His Responsibilities
As Herzl’s right-hand man, Nordau became one of the most important leaders of Jewish nationalism at the time. At the first Zionist Congress in 1897 he drafted the Basle Program, which declared the aim of Zionism to be the creation of a Jewish state that was secured by international law. Nordau served as vice-president of the first to sixth World Zionist Congresses (1897-1903), and as president of the seventh to tenth (1905-11). He remained loyal to Herzl’s political Zionism, arguing at the 1903 congress in favor of the controversial plan to establish a Jewish homeland in Uganda, despite his own misgivings.
Following Herzl’s death, Nordau refused to take over the presidency of the World Zionist Organization but continued to argue passionately that only political Zionism, with its goal of immediately founding a Jewish state, could prevent tragedy for European Jewry. He was vehemently opposed to the gradual building of proposed by cultural and practical Zionists such as Ahad Ha’am and Chaim Weizmann. In a 1920 speech at London’s Albert Hall, he argued for the rapid creation of a Jewish majority and sovereignty in the land of Israel through mass immigration from Eastern Europe.
His Legacy
Max Nordau died in Paris in 1923 and was reburied in 1926 at the Old Cemetery in Tel Aviv. Although his proposals for mass immigration were rejected by the Zionist leadership in favor of more incremental approaches, he bequeathed to Jewish nationalism one of its more important ideological predilections. In 1903, he published an article entitled Muskeljudentum (“Jewry of Muscle”), in which he argued for physical strength and fitness as core values of Zionism:
We must think of creating once again a Jewry of muscles…. In the narrow Jewish street our poor limbs soon forgot their gay movements; in the dimness of sunless houses our eyes began to blink shyly; the fear of constant persecution turned our powerful voices into frightened whispers, which rose in a crescendo only when our martyrs on the stakes cried out their dying prayers in the face of their executioners. But now, all coercion has become a memory of the past, and at last we are allowed space enough for our bodies to live again. Let us take up our oldest traditions; let us once more become deep-chested, sturdy, sharp-eyed men.

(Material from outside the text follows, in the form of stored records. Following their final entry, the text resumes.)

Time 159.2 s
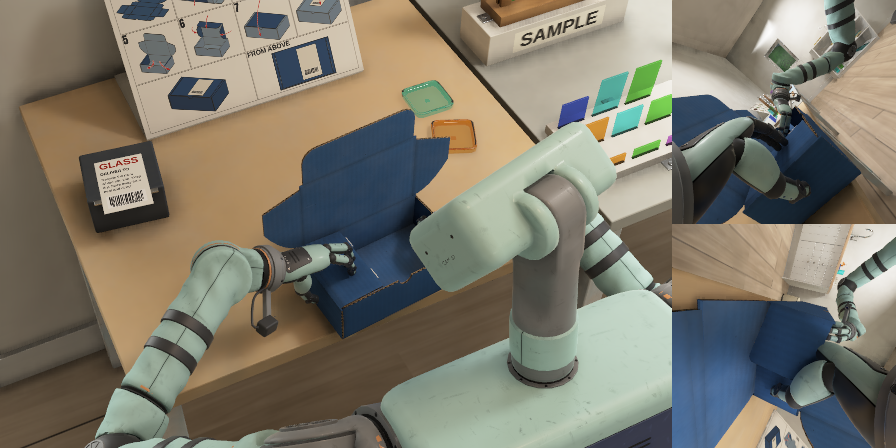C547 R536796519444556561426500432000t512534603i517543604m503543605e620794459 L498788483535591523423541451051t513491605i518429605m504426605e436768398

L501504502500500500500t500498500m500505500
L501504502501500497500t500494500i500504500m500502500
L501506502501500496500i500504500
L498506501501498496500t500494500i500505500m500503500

Whereas Nordau’s immediate–and successfully realized–goal was the creation of Jewish sports clubs, his ideas profoundly influenced the ideological tenor of the Zionist movement. Labor Zionists, who controlled the state of Israel until the 1970s, came to see agricultural pioneering and physical work as the highest expression of Jewish nationalism.
But the right wing Revisionist movement–the forerunner of today’s governing Likud party–interpreted Nordau’s celebration of Jewish physical strength in military terms. To them, and to broad sections of the Israeli public, self defense, army service, and militarism have become synonymous with the Jewish national liberation that Nordau preached.